A recent ruling by the U.S. Supreme Court undermines the power of environmental protection agencies to act

In early June, in Boca Chica, Texas, the shuttle Starshipfrom Elon Musk’s space exploration company SpaceX, was taking off for the fourth time — a test presented as a remarkable advancement for civilian space exploration. A mission of primary necessity given the current state of the world, no doubt.

A few hours after the test, reported the New York Times Earlier this month, U.S. Fish and Wildlife Service personnel were busy mopping up the damage around the area. Rock debris and dust, scorched earth, chemical spills—all the damage left behind on land that’s also home to many fragile and endangered species. Who would have thought that launching the largest space shuttle ever built wouldn’t be a welcome change for the neighborhood and the ecosystems?

SpaceX’s experiments have put the US agencies responsible for aviation and wildlife — the Federal Aviation Administration (FAA) and the Fish and Wildlife Service — under fire. In December 2023, environmental groups filed a lawsuit against the two agencies under the National Environmental Policy Act (NEPA), the major law governing environmental protection in the United States, claiming that they failed to conduct a full review of the environmental impacts of SpaceX’s activities before giving the green light. The successive authorizations given to Elon Musk’s company to use the land designated for its launches as so many “sacrificial zones” are being challenged.

Of course, there were other observers who complained that the agencies had been too intrusive in SpaceX’s launch preparations. In this regard, Texas Republican Senator Ted Cruz complained during Senate Commerce Committee hearings last December that the FAA and the Fish and Wildlife Service had only thrown obstacles in SpaceX’s way and had unduly complicated the process.

Hatred of the administrative state is a favourite theme of conservative political forces – which have just won a considerable victory in this area.

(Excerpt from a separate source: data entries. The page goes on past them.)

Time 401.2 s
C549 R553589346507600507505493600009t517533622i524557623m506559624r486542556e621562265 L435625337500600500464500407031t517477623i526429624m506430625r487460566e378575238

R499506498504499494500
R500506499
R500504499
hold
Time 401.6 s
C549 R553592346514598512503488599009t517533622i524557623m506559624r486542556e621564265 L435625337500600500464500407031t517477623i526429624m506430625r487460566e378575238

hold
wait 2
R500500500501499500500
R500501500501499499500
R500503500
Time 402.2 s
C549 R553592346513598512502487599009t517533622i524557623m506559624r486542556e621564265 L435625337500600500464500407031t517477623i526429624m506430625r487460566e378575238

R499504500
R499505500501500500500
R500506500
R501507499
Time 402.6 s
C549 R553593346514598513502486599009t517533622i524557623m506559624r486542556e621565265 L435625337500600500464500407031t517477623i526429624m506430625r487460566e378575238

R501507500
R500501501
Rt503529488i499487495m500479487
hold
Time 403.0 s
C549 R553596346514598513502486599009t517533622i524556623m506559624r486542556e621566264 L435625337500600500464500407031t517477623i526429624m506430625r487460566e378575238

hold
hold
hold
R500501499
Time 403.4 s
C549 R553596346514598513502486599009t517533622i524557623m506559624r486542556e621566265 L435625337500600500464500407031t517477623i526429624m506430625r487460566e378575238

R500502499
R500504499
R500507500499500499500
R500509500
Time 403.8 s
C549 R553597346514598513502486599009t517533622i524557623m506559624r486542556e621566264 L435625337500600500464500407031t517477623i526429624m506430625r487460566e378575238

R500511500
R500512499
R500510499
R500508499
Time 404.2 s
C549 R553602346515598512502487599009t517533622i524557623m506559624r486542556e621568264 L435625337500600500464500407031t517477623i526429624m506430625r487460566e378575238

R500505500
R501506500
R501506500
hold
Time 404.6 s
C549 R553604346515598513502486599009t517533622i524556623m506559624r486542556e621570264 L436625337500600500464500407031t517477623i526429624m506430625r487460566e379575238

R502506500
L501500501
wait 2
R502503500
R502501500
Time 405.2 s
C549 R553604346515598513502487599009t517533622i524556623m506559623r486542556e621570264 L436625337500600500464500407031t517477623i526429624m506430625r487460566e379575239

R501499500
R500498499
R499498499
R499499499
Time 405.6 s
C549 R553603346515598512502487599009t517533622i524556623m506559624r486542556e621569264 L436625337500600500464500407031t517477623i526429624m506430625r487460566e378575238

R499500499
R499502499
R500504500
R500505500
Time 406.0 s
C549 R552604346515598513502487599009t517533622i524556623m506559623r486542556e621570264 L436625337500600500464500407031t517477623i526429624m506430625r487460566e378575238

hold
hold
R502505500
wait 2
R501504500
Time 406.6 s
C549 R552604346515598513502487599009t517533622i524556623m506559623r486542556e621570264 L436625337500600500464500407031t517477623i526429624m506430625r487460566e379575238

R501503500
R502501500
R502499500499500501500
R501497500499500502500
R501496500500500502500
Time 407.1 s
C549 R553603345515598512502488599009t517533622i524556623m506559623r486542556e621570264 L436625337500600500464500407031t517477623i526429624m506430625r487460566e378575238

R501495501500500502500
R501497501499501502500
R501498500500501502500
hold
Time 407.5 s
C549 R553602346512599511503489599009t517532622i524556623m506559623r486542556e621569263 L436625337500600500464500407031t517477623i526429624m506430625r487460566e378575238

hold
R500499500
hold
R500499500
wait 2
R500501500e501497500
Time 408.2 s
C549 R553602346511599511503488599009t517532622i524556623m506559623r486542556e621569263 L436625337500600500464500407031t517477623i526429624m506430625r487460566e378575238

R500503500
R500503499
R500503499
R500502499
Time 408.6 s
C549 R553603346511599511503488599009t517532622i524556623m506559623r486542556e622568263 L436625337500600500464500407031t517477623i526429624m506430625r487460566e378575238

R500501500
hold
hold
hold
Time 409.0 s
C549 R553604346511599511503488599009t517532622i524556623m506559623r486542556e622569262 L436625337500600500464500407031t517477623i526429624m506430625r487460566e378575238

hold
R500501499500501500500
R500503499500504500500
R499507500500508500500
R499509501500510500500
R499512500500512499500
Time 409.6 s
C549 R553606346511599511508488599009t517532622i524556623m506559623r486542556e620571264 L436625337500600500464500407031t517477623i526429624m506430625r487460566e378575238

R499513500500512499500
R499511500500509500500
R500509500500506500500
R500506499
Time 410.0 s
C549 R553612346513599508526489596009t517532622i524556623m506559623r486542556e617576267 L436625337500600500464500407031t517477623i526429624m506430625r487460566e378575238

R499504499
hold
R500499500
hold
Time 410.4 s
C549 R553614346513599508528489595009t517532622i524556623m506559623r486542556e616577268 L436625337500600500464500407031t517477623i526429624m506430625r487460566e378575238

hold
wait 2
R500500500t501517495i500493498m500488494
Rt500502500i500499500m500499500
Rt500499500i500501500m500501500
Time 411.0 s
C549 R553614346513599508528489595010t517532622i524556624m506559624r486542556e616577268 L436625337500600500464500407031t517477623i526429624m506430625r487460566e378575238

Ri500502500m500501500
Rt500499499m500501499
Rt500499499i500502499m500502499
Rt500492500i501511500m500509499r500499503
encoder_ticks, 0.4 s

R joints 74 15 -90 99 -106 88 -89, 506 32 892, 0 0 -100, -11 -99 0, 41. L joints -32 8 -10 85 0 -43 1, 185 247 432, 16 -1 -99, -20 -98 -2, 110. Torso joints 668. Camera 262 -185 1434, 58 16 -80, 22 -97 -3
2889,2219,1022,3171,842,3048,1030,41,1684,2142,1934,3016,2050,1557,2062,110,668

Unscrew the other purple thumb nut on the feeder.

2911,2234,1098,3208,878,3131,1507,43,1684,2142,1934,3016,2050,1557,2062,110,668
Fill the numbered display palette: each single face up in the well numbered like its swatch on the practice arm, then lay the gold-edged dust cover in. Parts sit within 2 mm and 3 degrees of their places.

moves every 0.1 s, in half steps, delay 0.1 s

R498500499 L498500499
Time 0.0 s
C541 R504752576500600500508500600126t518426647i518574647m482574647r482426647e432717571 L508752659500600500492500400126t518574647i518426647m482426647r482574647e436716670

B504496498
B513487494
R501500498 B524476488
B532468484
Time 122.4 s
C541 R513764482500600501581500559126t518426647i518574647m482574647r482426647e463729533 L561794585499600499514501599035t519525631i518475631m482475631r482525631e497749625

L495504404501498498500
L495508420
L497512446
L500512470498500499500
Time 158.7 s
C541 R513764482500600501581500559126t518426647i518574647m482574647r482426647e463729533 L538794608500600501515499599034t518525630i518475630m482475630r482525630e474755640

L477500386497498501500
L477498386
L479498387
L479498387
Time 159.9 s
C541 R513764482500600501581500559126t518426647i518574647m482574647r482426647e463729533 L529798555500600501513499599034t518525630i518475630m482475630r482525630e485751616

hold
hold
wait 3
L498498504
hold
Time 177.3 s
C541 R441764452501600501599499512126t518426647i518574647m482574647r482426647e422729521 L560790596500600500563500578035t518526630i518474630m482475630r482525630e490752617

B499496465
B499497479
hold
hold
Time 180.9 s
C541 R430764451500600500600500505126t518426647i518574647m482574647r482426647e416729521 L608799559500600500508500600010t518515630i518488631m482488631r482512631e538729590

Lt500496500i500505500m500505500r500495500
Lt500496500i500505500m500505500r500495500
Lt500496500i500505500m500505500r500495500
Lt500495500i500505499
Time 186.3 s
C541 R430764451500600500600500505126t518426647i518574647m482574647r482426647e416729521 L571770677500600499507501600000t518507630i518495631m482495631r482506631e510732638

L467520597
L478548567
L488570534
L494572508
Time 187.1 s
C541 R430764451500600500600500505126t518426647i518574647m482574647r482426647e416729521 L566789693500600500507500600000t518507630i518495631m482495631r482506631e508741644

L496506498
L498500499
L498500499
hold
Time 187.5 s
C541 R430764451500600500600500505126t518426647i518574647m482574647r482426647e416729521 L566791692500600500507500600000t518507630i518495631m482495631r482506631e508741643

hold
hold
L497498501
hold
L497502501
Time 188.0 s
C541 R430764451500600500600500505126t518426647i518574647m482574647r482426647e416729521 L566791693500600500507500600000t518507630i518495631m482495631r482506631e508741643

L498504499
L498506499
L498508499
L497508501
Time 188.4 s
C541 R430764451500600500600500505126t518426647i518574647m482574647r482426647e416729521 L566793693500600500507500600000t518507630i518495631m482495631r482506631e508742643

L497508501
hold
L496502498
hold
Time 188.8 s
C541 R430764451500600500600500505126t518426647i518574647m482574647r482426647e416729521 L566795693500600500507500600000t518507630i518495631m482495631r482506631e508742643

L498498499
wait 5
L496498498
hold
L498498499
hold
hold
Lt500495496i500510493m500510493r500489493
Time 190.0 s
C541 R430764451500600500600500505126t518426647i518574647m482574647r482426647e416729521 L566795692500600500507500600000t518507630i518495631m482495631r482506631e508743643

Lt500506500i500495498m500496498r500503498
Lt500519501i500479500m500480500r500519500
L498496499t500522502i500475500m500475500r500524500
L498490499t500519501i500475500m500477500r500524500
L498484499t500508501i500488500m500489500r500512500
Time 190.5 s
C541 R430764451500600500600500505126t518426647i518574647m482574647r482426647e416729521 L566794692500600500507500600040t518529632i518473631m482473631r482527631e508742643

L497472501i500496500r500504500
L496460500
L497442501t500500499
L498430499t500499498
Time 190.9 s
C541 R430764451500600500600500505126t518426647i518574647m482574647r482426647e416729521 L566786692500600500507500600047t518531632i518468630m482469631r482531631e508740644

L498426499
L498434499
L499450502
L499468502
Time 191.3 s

I mentioned this to you recently, while examining the series of spectacular decisions signed by the Supreme Court of the United States just before its summer recess. Rendered in the wake of this, Loper Bright v. Raimondoa decision of administrative law that is not sexy for the headlines, had the effect of an earthquake on the judicial system and the administrative apparatus.

This decision invalidates the judgment Chevronwhich, since the 1980s, gave regulatory agencies the prerogative to interpret the provisions of the laws they enforce. To put it briefly, with Chevronthe courts had established that when there was a vagueness, a contradictory interpretation, that provided by the agencies themselves took precedence. The reason? The agencies have expertise that the courts do not have, in the regulatory field that concerns them.

Dramatic turn of events: the Court affirmed in Loper that it is in fact up to judges to decide on conflicts of interpretation. Justice Clarence Thomas thus writes pompously that the interpretation of laws constitutes after all “the particular province” of the courts. Loper still admits certain exceptions, notably in situations where legislators have taken care to include in the law that the task of interpretation falls to the agency concerned – something which the text of the decision does not necessarily view favorably.

This is a real earthquake for institutions. In her dissent, Justice Elena Kagan stressed the importance of Chevron within the judicial system: ” [Chevron] has been applied in thousands of court decisions. It has become a pillar of modern government, supporting regulatory efforts of all types—to name a few, keeping air and water clean, food and medicine safe, and financial markets honest.”

Regulatory agencies, which apparently did not exercise excessive control over even the most extravagant and superfluous activities – such as the launch of a narcissistic billionaire’s civilian rocket – have thus lost considerable power to act.

In the wake of LoperStanford University environmental law professor Deborah Sivas pointed out that this weakening of the power of regulatory agencies could help temper the influence of lobbyists and the business sector on some agencies closely linked to economic development. The U.S. Forest Service or the Bureau of Land Management, for example, which are now controlled by extractive companies. These agencies, she added, frequently used Chevron to influence the regulatory framework in favor of the industry. There is undoubtedly a bit of this in the ease with which Elon Musk was able to launch his rocket.

Except that with Loperthe reverse is also true: disgruntled businesses, or any other interest group (religious, for example), will now enjoy an expanded opportunity to challenge the limits imposed on them — even when it comes to protecting the public or the environment. This concerns us too, especially in environmental matters. Air pollution, greenhouse gas emissions, the large-scale consequences of ecosystem degradation, all of this does not stop at the border. This does not bode well for the future.